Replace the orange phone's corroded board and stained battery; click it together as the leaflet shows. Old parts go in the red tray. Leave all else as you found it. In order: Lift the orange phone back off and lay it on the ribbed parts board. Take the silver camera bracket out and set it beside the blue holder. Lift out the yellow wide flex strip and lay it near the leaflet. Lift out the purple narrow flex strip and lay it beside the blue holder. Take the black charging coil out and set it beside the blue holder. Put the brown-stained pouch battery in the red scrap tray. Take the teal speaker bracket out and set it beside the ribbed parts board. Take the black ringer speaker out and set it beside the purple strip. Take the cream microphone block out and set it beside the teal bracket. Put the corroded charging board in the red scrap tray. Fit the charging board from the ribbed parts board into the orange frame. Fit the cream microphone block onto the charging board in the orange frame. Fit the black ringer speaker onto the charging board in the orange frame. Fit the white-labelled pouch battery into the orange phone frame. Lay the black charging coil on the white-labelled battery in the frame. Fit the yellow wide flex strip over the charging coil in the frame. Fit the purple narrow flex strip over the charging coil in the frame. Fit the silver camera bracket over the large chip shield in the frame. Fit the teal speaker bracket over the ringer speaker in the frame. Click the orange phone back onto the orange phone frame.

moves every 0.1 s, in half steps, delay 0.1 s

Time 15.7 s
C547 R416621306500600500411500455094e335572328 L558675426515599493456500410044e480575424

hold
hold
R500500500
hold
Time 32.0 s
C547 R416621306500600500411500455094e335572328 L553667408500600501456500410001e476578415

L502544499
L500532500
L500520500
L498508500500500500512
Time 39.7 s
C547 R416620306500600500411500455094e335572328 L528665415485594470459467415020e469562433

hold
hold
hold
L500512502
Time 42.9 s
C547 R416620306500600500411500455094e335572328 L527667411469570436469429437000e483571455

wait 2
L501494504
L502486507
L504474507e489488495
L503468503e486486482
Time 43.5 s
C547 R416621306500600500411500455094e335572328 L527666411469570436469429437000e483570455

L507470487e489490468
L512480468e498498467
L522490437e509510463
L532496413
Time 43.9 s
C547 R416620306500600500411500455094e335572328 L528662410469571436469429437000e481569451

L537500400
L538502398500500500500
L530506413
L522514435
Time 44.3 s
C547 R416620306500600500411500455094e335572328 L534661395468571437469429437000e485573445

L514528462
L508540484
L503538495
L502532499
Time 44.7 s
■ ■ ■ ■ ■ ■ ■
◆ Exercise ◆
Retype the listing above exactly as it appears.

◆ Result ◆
Replace the orange phone's corroded board and stained battery; click it together as the leaflet shows. Old parts go in the red tray. Leave all else as you found it. In order: Lift the orange phone back off and lay it on the ribbed parts board. Take the silver camera bracket out and set it beside the blue holder. Lift out the yellow wide flex strip and lay it near the leaflet. Lift out the purple narrow flex strip and lay it beside the blue holder. Take the black charging coil out and set it beside the blue holder. Put the brown-stained pouch battery in the red scrap tray. Take the teal speaker bracket out and set it beside the ribbed parts board. Take the black ringer speaker out and set it beside the purple strip. Take the cream microphone block out and set it beside the teal bracket. Put the corroded charging board in the red scrap tray. Fit the charging board from the ribbed parts board into the orange frame. Fit the cream microphone block onto the charging board in the orange frame. Fit the black ringer speaker onto the charging board in the orange frame. Fit the white-labelled pouch battery into the orange phone frame. Lay the black charging coil on the white-labelled battery in the frame. Fit the yellow wide flex strip over the charging coil in the frame. Fit the purple narrow flex strip over the charging coil in the frame. Fit the silver camera bracket over the large chip shield in the frame. Fit the teal speaker bracket over the ringer speaker in the frame. Click the orange phone back onto the orange phone frame.

moves every 0.1 s, in half steps, delay 0.1 s

Time 15.7 s
C547 R416621306500600500411500455094e335572328 L558675426515599493456500410044e480575424

hold
hold
R500500500
hold
Time 32.0 s
C547 R416621306500600500411500455094e335572328 L553667408500600501456500410001e476578415

L502544499
L500532500
L500520500
L498508500500500500512
Time 39.7 s
C547 R416620306500600500411500455094e335572328 L528665415485594470459467415020e469562433

hold
hold
hold
L500512502
Time 42.9 s
C547 R416620306500600500411500455094e335572328 L527667411469570436469429437000e483571455

wait 2
L501494504
L502486507
L504474507e489488495
L503468503e486486482
Time 43.5 s
C547 R416621306500600500411500455094e335572328 L527666411469570436469429437000e483570455

L507470487e489490468
L512480468e498498467
L522490437e509510463
L532496413
Time 43.9 s
C547 R416620306500600500411500455094e335572328 L528662410469571436469429437000e481569451

L537500400
L538502398500500500500
L530506413
L522514435
Time 44.3 s
C547 R416620306500600500411500455094e335572328 L534661395468571437469429437000e485573445

L514528462
L508540484
L503538495
L502532499
Time 44.7 s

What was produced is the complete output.